Teror dini hari itu juga mendorong mahasiswa untuk mendatangi sekelompok orang yang berada tak terlalu jauh dari asrama. Orang-orang itu diyakini aparatur negara yang ditugasi memantau aktivitas di asrama. Didatangi mahasiswa, sekelompok orang itu malah kabur tetapi ada yang meninggalkan teropongnya. Benda ini kemudian diambil dan disita oleh penghuni asrama.
Teror itu belum dilaporkan oleh penghuni asrama ke Kepolisian Resor Kota Besar Surabaya atau Polda Jatim. Mereka masih trauma dengan persekusi dan rasialisme dalam pengepungan oleh aparatur negara dan organisasi massa pada Jumat (16/8) dan Sabtu (17/8) lalu. Mereka meragukan kinerja aparatur terhadap pengungkapan kasus itu yang belum selesai hingga sekarang.
Beberapa hari sebelum teror pelemparan karung berisi ular, asrama juga ‘diserang’ aksi pelemparan cat. Seseorang tak dikenal melempar cat ke spanduk bertuliskan Referendum Is Solution yang memang dipasang oleh penghuni asrama.

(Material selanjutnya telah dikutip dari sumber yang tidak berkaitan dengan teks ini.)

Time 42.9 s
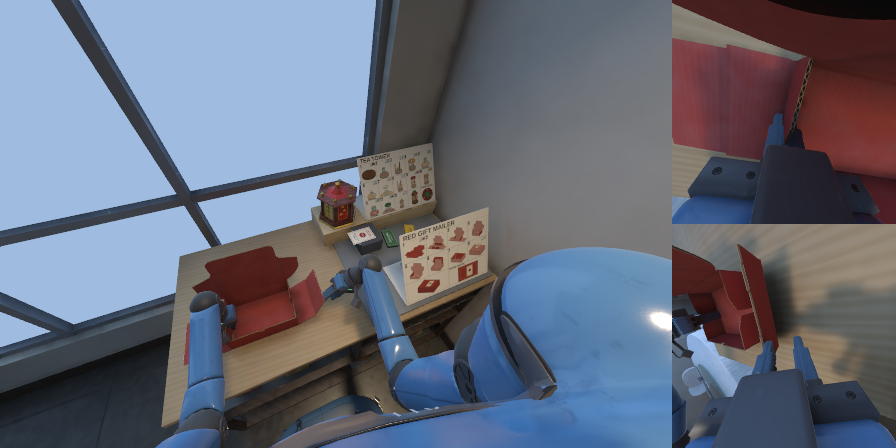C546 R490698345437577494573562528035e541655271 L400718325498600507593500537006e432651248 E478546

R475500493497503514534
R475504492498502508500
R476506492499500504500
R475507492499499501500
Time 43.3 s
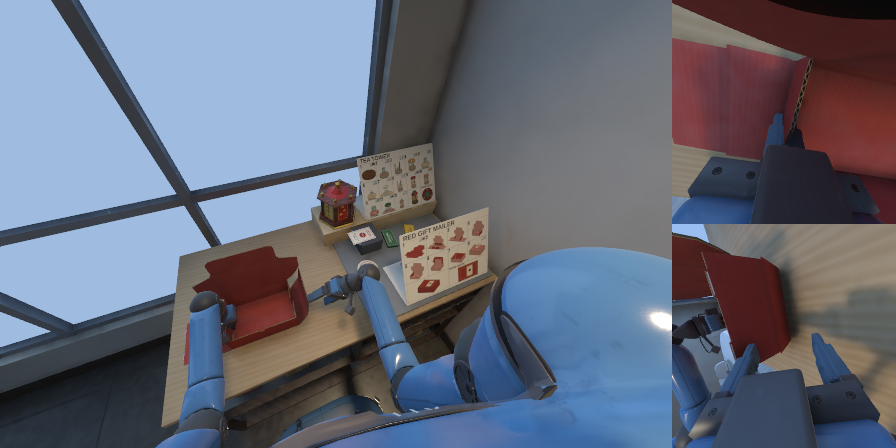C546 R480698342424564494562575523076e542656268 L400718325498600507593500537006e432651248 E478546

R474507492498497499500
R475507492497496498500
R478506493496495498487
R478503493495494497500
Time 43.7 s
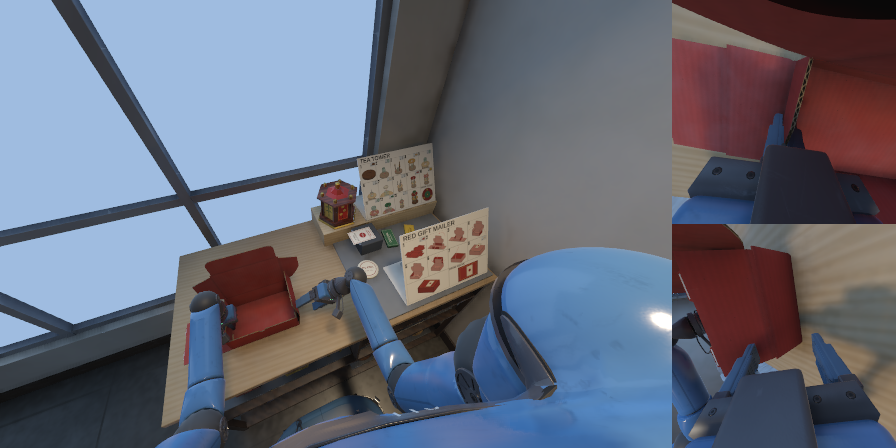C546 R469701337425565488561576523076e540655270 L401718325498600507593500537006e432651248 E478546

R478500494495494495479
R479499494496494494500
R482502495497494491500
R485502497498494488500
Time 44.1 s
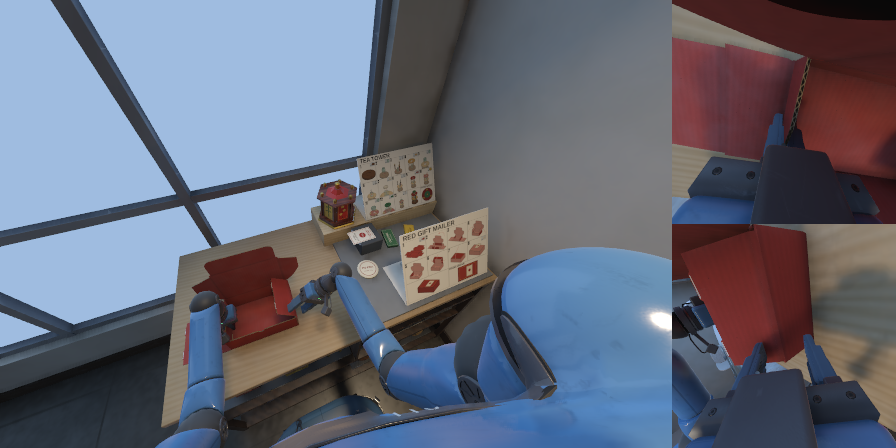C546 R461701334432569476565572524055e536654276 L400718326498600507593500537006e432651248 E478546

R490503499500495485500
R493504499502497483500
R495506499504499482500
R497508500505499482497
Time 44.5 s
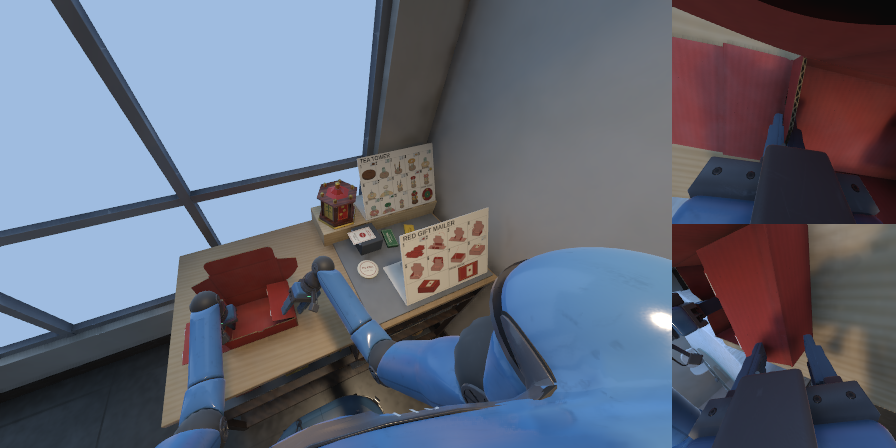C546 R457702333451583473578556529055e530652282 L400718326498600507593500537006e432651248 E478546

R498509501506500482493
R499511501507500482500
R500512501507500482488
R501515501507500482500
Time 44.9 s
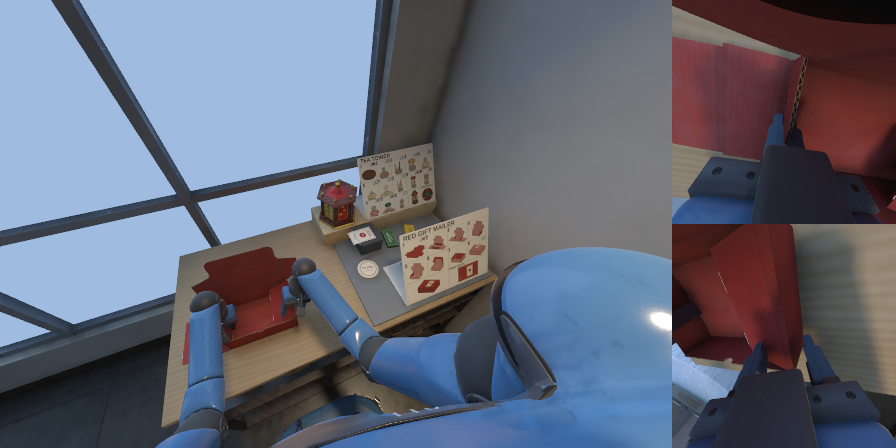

Kepala Satuan Reserse Kriminal Polrestabes Surabaya Ajun Komisaris Besar Sudamiran yang dikonfirmasi secara terpisah mengatakan, akan menyelidiki peristiwa pelemparan karung berisi ular ke asrama. Di sisi lain, ia menyesalkan keengganan penghuni asrama melapor ke polisi.
Sebelumnya, Kepala Polda Jatim Inspektur Jenderal Luki Hermawan mengatakan, dalam pengungkapan kasus persekusi dan rasialisme terhadap penghuni asrama, tim penyidik telah menetapkan empat tersangka.

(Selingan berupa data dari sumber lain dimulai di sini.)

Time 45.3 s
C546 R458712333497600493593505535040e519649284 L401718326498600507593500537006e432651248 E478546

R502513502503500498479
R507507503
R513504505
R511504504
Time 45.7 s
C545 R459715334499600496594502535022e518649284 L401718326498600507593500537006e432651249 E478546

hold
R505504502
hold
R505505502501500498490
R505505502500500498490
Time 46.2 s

Masing-masing adalah Tri Susanti, bekas calon anggota legislatif, Syamsul Arifin, pegawai Pemerintah Kota Surabaya, warga Kebumen, Jawa Tengah, bernama Andria Adiansah, dan pengacara hak asasi manusia Veronika Koman. Selain Veronika, tiga tersangka sudah ditangkap, diperiksa dan ditahan.
Khusus untuk penetapan tersangka terhadap Veronika, Luki menyanggah pendapat hal itu sebagai bentuk kriminalisasi oleh tim penyidik.
Kami punya dasar hukum dan bukti-bukti yang kuat untuk menetapkan status (Veronika) tersangka, kata Luki.
Sekretaris Jenderal Federasi KontraS Andy Irfan yang dihubungi secara terpisah mengatakan, penetapan status tersangka terhadap Veronika menunjukkan kinerja tim penyidik Polri tidak akuntabel. Penetapan itu telah dilaporkan ke Komisi Nasional HAM dan Komisi Nasional Anti Kekerasan terhadap Perempuan.
Laporan ini merupakan permintaan dari teman-teman mahasiswa Papua di Surabaya bahwa Veronika adalah kuasa hukum mereka, kata Andy.
Tuduhan terhadap Veronika yang menyampaikan hoaks melalui akun Twitter tentang situasi pengepungan di asrama tempo hari dalam pendapat KontraS dan penghuni asrama justru benar-benar terjadi.
Baca juga : Memperjuangkan Aspirasi Partai Politik Lokal Papua di MK
“Pernyataan polisi tentang permintaan pencabutan paspor atas Veronika juga provokatif dan memperlihatkan mereka tidak sadar hukum,” ujar Andy. Pencabutan paspor baru bisa terjadi jika perkara terhadap seseorang sudah dalam status berkekuatan hukum tetap.
Padahal, Veronika baru berstatus tersangka. Pemidanaan terhadap Veronika justru memperkeruh upaya perdamaian setelah kerusuhan melanda beberapa kota di Papua dan Papua Barat.
KontraS juga melapor ke Lembaga Perlindungan Saksi dan Korban terkait masih berlangsungnya teror terhadap penghuni Asrama Mahasiswa Papua. “Mereka tak leluasa bergerak dan selalu ketakutan,” katanya.